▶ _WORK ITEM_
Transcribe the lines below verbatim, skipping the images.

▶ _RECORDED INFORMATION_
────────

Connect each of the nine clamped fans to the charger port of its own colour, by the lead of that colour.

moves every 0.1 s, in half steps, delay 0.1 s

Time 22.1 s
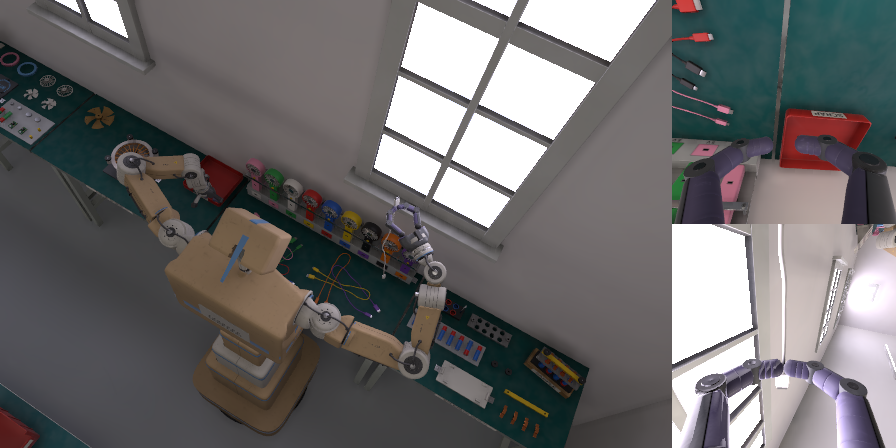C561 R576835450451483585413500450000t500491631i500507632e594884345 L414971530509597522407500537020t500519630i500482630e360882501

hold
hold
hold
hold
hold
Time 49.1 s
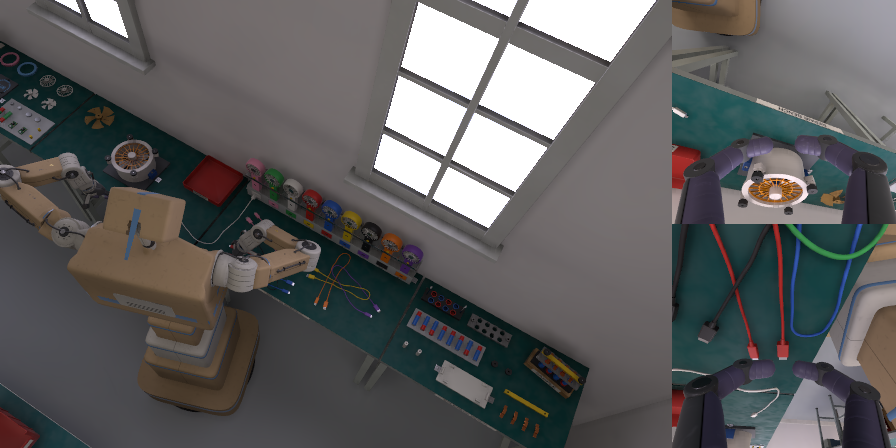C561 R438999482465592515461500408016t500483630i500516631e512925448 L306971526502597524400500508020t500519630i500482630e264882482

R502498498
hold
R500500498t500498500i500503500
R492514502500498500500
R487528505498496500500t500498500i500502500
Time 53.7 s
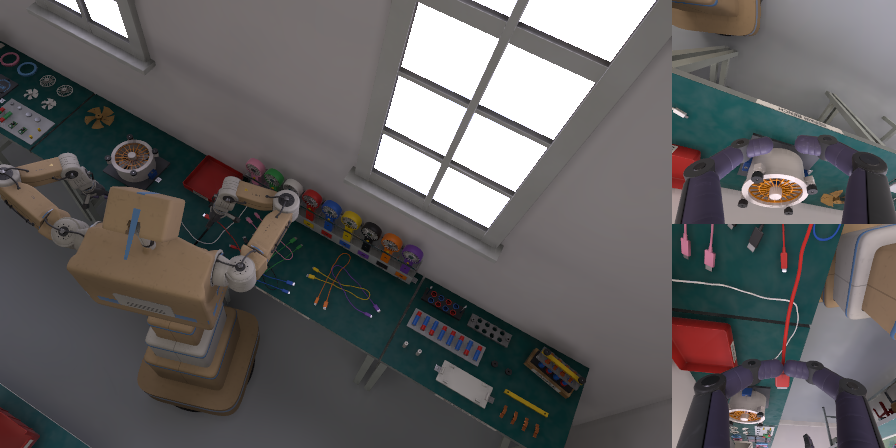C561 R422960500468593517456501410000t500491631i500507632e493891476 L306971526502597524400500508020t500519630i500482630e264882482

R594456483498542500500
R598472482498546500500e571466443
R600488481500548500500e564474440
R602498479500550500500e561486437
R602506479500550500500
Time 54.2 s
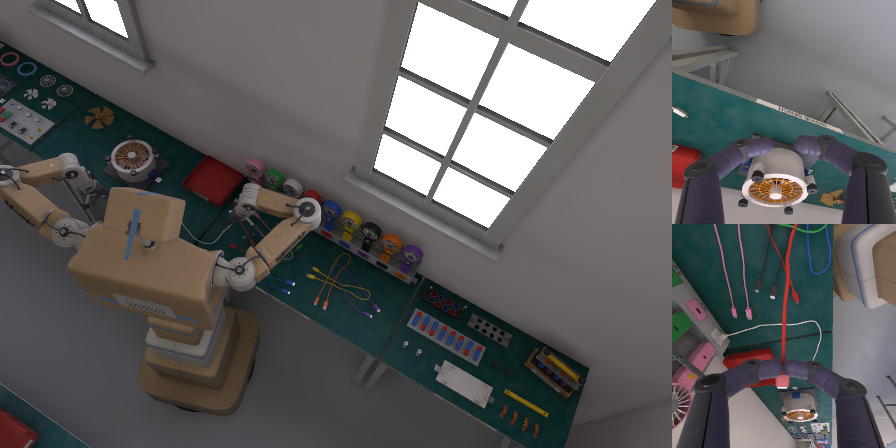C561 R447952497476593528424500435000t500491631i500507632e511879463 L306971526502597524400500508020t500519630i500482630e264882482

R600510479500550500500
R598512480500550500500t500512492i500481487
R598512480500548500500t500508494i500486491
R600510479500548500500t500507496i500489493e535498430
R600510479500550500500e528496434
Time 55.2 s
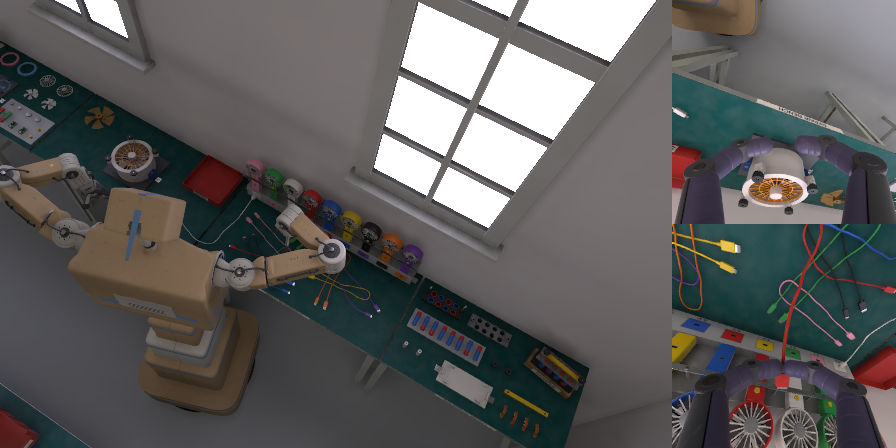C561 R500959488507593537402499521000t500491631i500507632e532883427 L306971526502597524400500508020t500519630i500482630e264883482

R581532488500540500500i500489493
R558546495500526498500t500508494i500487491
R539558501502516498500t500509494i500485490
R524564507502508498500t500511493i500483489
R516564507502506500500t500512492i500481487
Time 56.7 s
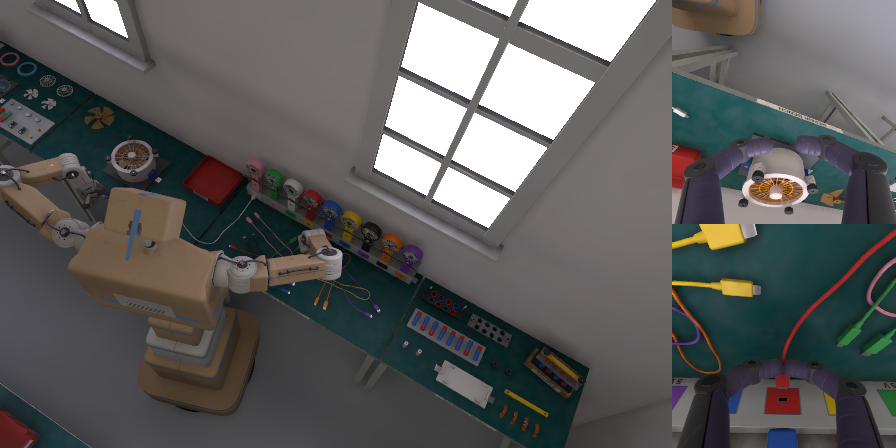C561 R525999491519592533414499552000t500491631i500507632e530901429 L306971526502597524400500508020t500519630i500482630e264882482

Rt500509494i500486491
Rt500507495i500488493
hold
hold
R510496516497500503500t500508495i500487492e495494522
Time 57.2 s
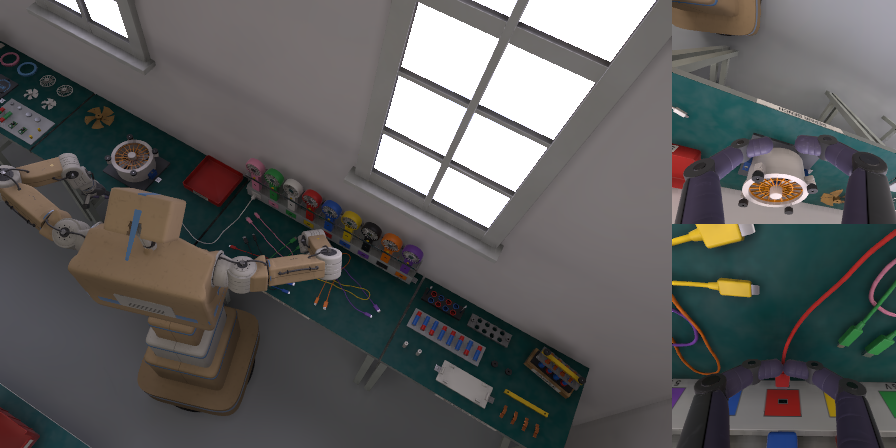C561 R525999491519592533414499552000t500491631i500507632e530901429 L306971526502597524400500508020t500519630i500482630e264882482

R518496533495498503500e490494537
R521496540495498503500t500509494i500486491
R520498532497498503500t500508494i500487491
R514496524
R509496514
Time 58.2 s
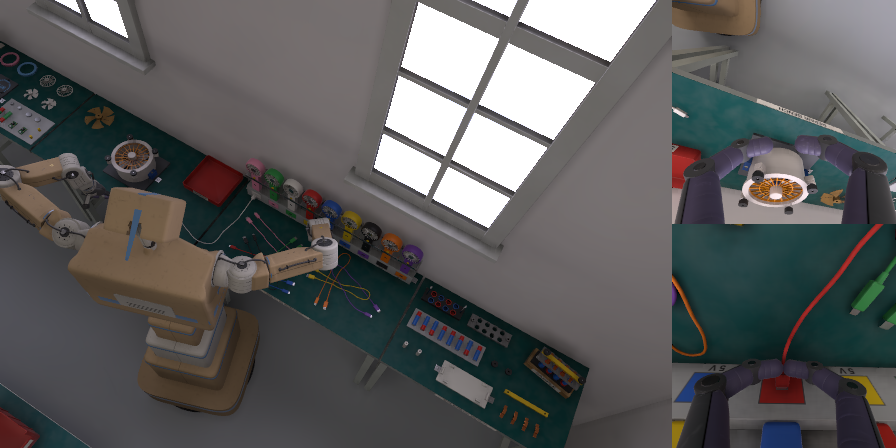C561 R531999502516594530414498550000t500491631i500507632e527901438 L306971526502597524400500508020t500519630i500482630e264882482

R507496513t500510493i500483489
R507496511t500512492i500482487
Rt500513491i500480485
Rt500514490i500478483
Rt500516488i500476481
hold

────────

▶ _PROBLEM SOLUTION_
Connect each of the nine clamped fans to the charger port of its own colour, by the lead of that colour.

moves every 0.1 s, in half steps, delay 0.1 s

Time 22.1 s
C561 R576835450451483585413500450000t500491631i500507632e594884345 L414971530509597522407500537020t500519630i500482630e360882501

hold
hold
hold
hold
hold
Time 49.1 s
C561 R438999482465592515461500408016t500483630i500516631e512925448 L306971526502597524400500508020t500519630i500482630e264882482

R502498498
hold
R500500498t500498500i500503500
R492514502500498500500
R487528505498496500500t500498500i500502500
Time 53.7 s
C561 R422960500468593517456501410000t500491631i500507632e493891476 L306971526502597524400500508020t500519630i500482630e264882482

R594456483498542500500
R598472482498546500500e571466443
R600488481500548500500e564474440
R602498479500550500500e561486437
R602506479500550500500
Time 54.2 s
C561 R447952497476593528424500435000t500491631i500507632e511879463 L306971526502597524400500508020t500519630i500482630e264882482

R600510479500550500500
R598512480500550500500t500512492i500481487
R598512480500548500500t500508494i500486491
R600510479500548500500t500507496i500489493e535498430
R600510479500550500500e528496434
Time 55.2 s
C561 R500959488507593537402499521000t500491631i500507632e532883427 L306971526502597524400500508020t500519630i500482630e264883482

R581532488500540500500i500489493
R558546495500526498500t500508494i500487491
R539558501502516498500t500509494i500485490
R524564507502508498500t500511493i500483489
R516564507502506500500t500512492i500481487
Time 56.7 s
C561 R525999491519592533414499552000t500491631i500507632e530901429 L306971526502597524400500508020t500519630i500482630e264882482

Rt500509494i500486491
Rt500507495i500488493
hold
hold
R510496516497500503500t500508495i500487492e495494522
Time 57.2 s
C561 R525999491519592533414499552000t500491631i500507632e530901429 L306971526502597524400500508020t500519630i500482630e264882482

R518496533495498503500e490494537
R521496540495498503500t500509494i500486491
R520498532497498503500t500508494i500487491
R514496524
R509496514
Time 58.2 s
C561 R531999502516594530414498550000t500491631i500507632e527901438 L306971526502597524400500508020t500519630i500482630e264882482

R507496513t500510493i500483489
R507496511t500512492i500482487
Rt500513491i500480485
Rt500514490i500478483
Rt500516488i500476481
hold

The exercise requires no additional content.